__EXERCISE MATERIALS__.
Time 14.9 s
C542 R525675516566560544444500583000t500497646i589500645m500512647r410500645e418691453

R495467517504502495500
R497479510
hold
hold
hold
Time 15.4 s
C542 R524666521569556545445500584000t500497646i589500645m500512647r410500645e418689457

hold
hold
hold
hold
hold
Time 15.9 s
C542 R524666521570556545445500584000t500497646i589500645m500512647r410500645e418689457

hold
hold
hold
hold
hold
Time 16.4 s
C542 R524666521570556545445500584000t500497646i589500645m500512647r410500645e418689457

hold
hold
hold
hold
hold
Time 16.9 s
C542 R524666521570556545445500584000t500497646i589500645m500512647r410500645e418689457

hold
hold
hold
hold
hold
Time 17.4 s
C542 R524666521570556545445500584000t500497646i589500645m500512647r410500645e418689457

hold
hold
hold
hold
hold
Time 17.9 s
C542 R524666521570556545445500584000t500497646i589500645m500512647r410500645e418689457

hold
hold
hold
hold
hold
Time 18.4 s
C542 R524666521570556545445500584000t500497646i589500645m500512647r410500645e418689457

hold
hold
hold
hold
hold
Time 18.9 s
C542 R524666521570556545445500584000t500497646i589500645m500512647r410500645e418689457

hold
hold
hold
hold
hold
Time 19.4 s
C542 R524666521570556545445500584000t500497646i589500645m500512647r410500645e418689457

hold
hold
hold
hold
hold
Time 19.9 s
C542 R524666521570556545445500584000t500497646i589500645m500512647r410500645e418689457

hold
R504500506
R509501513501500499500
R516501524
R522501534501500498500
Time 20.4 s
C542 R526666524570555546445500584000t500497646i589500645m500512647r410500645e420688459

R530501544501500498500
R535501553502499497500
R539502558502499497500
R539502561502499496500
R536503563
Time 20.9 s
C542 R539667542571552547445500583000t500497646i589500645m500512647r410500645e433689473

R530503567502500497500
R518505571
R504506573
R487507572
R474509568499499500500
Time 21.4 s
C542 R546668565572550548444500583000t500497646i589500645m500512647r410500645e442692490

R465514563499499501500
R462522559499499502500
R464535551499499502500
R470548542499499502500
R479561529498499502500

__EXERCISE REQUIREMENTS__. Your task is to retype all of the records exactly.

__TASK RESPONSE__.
Time 14.9 s
C542 R525675516566560544444500583000t500497646i589500645m500512647r410500645e418691453

R495467517504502495500
R497479510
hold
hold
hold
Time 15.4 s
C542 R524666521569556545445500584000t500497646i589500645m500512647r410500645e418689457

hold
hold
hold
hold
hold
Time 15.9 s
C542 R524666521570556545445500584000t500497646i589500645m500512647r410500645e418689457

hold
hold
hold
hold
hold
Time 16.4 s
C542 R524666521570556545445500584000t500497646i589500645m500512647r410500645e418689457

hold
hold
hold
hold
hold
Time 16.9 s
C542 R524666521570556545445500584000t500497646i589500645m500512647r410500645e418689457

hold
hold
hold
hold
hold
Time 17.4 s
C542 R524666521570556545445500584000t500497646i589500645m500512647r410500645e418689457

hold
hold
hold
hold
hold
Time 17.9 s
C542 R524666521570556545445500584000t500497646i589500645m500512647r410500645e418689457

hold
hold
hold
hold
hold
Time 18.4 s
C542 R524666521570556545445500584000t500497646i589500645m500512647r410500645e418689457

hold
hold
hold
hold
hold
Time 18.9 s
C542 R524666521570556545445500584000t500497646i589500645m500512647r410500645e418689457

hold
hold
hold
hold
hold
Time 19.4 s
C542 R524666521570556545445500584000t500497646i589500645m500512647r410500645e418689457

hold
hold
hold
hold
hold
Time 19.9 s
C542 R524666521570556545445500584000t500497646i589500645m500512647r410500645e418689457

hold
R504500506
R509501513501500499500
R516501524
R522501534501500498500
Time 20.4 s
C542 R526666524570555546445500584000t500497646i589500645m500512647r410500645e420688459

R530501544501500498500
R535501553502499497500
R539502558502499497500
R539502561502499496500
R536503563
Time 20.9 s
C542 R539667542571552547445500583000t500497646i589500645m500512647r410500645e433689473

R530503567502500497500
R518505571
R504506573
R487507572
R474509568499499500500
Time 21.4 s
C542 R546668565572550548444500583000t500497646i589500645m500512647r410500645e442692490

R465514563499499501500
R462522559499499502500
R464535551499499502500
R470548542499499502500
R479561529498499502500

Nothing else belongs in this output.